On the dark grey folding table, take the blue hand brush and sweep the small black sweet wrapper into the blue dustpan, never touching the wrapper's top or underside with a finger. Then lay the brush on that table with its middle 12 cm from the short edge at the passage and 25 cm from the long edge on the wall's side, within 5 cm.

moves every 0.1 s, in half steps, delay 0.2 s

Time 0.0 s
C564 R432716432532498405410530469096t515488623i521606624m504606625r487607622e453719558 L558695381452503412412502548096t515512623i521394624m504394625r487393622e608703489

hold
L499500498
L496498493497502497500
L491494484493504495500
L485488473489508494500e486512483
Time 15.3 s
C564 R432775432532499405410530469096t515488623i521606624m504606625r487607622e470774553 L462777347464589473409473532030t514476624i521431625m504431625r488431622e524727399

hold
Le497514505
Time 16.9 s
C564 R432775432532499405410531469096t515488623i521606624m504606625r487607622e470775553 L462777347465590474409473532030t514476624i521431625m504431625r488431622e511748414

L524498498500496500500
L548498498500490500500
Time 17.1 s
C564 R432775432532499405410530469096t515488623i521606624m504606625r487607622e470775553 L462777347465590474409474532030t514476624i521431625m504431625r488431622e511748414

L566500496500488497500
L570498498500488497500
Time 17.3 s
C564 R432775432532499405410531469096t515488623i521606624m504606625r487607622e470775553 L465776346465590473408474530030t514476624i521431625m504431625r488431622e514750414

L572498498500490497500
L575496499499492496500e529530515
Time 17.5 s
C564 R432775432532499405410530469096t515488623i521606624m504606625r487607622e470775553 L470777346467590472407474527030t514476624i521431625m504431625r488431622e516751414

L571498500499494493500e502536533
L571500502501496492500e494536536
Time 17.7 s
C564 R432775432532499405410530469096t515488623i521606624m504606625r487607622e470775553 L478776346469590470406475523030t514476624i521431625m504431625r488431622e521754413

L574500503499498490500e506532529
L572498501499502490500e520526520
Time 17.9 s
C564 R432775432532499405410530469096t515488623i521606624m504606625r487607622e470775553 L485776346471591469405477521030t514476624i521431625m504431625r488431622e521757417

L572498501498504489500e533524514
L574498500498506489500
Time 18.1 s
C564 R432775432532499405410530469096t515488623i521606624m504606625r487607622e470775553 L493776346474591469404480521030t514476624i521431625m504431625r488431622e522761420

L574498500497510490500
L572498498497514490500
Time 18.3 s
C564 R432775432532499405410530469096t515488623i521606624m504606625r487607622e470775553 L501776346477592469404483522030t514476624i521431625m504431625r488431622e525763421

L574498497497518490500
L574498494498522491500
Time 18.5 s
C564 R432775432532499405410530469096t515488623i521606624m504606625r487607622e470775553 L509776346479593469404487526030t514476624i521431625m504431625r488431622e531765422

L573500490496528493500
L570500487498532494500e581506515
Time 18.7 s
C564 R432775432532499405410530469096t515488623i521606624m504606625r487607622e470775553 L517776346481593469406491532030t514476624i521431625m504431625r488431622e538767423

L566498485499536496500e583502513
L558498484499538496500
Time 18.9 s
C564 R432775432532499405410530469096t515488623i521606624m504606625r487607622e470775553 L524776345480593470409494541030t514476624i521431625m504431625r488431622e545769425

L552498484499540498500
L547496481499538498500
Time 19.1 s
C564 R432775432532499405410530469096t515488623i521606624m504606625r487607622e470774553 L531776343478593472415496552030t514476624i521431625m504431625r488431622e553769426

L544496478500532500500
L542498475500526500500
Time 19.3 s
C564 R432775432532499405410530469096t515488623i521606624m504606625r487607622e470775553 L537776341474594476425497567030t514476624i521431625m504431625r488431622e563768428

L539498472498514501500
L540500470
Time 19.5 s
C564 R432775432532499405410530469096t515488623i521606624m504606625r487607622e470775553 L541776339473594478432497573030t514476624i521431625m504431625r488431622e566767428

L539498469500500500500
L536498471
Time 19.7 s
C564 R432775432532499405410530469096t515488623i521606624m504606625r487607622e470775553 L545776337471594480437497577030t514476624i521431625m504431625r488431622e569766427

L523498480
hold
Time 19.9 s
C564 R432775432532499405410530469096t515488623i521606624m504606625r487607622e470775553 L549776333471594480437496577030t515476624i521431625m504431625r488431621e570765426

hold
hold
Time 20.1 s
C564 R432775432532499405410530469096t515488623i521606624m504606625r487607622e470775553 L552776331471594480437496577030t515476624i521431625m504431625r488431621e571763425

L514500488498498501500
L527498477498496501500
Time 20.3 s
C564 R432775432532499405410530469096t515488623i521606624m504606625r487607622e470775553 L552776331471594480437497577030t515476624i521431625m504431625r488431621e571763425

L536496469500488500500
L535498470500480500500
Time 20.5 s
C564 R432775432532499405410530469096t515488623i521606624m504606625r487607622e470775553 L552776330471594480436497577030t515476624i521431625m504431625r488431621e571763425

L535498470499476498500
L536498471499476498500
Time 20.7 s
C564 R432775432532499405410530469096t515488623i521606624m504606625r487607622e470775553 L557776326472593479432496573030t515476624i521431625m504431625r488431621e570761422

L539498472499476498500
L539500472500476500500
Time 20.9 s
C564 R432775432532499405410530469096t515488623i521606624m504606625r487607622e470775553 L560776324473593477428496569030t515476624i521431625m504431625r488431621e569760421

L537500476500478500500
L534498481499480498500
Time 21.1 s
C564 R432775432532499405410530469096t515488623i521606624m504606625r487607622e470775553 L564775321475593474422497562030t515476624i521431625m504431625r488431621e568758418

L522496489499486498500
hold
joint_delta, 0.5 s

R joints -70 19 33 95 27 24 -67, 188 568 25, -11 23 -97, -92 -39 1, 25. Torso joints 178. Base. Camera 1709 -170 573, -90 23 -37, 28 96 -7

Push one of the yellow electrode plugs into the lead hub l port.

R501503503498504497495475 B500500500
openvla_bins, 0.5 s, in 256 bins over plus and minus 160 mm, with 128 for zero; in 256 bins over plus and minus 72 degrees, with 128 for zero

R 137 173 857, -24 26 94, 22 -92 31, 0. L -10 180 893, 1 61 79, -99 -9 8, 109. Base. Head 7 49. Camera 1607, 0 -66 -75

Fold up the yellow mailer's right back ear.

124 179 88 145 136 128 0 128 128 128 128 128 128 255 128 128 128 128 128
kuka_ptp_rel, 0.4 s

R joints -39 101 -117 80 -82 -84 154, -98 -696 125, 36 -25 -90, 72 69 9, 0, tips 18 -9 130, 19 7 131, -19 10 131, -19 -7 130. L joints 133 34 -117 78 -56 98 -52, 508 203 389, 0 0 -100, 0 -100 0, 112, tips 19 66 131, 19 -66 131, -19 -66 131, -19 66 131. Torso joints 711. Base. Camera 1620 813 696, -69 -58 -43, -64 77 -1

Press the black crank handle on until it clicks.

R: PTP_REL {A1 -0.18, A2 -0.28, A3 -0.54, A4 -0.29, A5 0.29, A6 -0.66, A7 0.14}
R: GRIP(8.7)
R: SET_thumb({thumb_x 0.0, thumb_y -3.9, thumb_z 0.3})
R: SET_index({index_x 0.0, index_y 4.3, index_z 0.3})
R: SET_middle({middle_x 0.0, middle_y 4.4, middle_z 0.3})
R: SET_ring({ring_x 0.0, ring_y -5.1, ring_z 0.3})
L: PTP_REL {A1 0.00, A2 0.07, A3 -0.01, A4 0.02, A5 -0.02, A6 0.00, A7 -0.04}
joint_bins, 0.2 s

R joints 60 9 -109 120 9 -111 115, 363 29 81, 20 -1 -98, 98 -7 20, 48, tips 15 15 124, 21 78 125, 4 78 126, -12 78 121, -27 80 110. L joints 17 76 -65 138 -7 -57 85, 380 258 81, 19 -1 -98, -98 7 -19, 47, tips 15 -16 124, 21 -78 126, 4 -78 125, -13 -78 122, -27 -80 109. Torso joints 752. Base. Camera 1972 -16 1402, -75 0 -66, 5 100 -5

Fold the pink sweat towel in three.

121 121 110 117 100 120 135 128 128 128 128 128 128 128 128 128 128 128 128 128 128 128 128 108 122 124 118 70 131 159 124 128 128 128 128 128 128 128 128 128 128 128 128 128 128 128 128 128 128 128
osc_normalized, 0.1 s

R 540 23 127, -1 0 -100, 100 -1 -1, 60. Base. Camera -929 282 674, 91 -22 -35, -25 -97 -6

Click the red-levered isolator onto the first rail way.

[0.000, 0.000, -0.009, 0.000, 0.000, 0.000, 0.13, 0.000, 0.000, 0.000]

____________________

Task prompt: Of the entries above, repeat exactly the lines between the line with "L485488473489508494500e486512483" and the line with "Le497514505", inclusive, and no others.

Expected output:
L485488473489508494500e486512483
Time 15.3 s
C564 R432775432532499405410530469096t515488623i521606624m504606625r487607622e470774553 L462777347464589473409473532030t514476624i521431625m504431625r488431622e524727399

hold
Le497514505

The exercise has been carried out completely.